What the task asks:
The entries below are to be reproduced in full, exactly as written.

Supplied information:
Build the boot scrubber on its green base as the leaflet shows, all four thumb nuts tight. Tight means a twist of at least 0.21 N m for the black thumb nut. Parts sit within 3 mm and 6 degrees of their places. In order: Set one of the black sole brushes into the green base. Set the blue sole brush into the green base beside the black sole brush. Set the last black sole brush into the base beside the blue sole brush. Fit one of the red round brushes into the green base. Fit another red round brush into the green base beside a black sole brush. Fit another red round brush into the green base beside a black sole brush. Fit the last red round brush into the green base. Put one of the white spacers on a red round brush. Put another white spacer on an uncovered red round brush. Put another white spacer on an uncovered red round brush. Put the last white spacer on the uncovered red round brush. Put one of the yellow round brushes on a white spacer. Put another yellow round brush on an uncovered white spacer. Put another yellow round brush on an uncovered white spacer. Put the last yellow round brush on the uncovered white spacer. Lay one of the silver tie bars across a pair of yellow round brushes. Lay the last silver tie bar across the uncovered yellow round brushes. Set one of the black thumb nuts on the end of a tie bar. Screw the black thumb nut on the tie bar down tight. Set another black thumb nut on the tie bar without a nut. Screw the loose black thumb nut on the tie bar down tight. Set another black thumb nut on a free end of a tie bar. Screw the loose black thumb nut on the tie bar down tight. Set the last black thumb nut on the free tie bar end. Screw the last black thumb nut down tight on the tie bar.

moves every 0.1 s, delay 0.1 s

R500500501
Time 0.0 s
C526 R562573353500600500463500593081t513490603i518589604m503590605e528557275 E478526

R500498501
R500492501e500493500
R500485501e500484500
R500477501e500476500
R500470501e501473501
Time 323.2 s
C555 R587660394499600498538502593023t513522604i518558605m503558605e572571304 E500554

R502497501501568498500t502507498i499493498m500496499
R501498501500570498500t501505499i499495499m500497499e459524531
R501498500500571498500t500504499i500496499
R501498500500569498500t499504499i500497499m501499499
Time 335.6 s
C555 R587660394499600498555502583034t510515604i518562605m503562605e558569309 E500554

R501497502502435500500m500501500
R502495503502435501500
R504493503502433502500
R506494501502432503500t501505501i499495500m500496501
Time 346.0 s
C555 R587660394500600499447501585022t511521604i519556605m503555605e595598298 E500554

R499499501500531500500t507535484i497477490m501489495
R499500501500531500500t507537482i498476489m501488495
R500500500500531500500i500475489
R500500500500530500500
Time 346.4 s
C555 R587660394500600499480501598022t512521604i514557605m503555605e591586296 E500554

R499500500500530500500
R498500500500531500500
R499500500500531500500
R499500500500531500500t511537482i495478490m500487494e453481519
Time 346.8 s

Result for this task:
Build the boot scrubber on its green base as the leaflet shows, all four thumb nuts tight. Tight means a twist of at least 0.21 N m for the black thumb nut. Parts sit within 3 mm and 6 degrees of their places. In order: Set one of the black sole brushes into the green base. Set the blue sole brush into the green base beside the black sole brush. Set the last black sole brush into the base beside the blue sole brush. Fit one of the red round brushes into the green base. Fit another red round brush into the green base beside a black sole brush. Fit another red round brush into the green base beside a black sole brush. Fit the last red round brush into the green base. Put one of the white spacers on a red round brush. Put another white spacer on an uncovered red round brush. Put another white spacer on an uncovered red round brush. Put the last white spacer on the uncovered red round brush. Put one of the yellow round brushes on a white spacer. Put another yellow round brush on an uncovered white spacer. Put another yellow round brush on an uncovered white spacer. Put the last yellow round brush on the uncovered white spacer. Lay one of the silver tie bars across a pair of yellow round brushes. Lay the last silver tie bar across the uncovered yellow round brushes. Set one of the black thumb nuts on the end of a tie bar. Screw the black thumb nut on the tie bar down tight. Set another black thumb nut on the tie bar without a nut. Screw the loose black thumb nut on the tie bar down tight. Set another black thumb nut on a free end of a tie bar. Screw the loose black thumb nut on the tie bar down tight. Set the last black thumb nut on the free tie bar end. Screw the last black thumb nut down tight on the tie bar.

moves every 0.1 s, delay 0.1 s

R500500501
Time 0.0 s
C526 R562573353500600500463500593081t513490603i518589604m503590605e528557275 E478526

R500498501
R500492501e500493500
R500485501e500484500
R500477501e500476500
R500470501e501473501
Time 323.2 s
C555 R587660394499600498538502593023t513522604i518558605m503558605e572571304 E500554

R502497501501568498500t502507498i499493498m500496499
R501498501500570498500t501505499i499495499m500497499e459524531
R501498500500571498500t500504499i500496499
R501498500500569498500t499504499i500497499m501499499
Time 335.6 s
C555 R587660394499600498555502583034t510515604i518562605m503562605e558569309 E500554

R501497502502435500500m500501500
R502495503502435501500
R504493503502433502500
R506494501502432503500t501505501i499495500m500496501
Time 346.0 s
C555 R587660394500600499447501585022t511521604i519556605m503555605e595598298 E500554

R499499501500531500500t507535484i497477490m501489495
R499500501500531500500t507537482i498476489m501488495
R500500500500531500500i500475489
R500500500500530500500
Time 346.4 s
C555 R587660394500600499480501598022t512521604i514557605m503555605e591586296 E500554

R499500500500530500500
R498500500500531500500
R499500500500531500500
R499500500500531500500t511537482i495478490m500487494e453481519
Time 346.8 s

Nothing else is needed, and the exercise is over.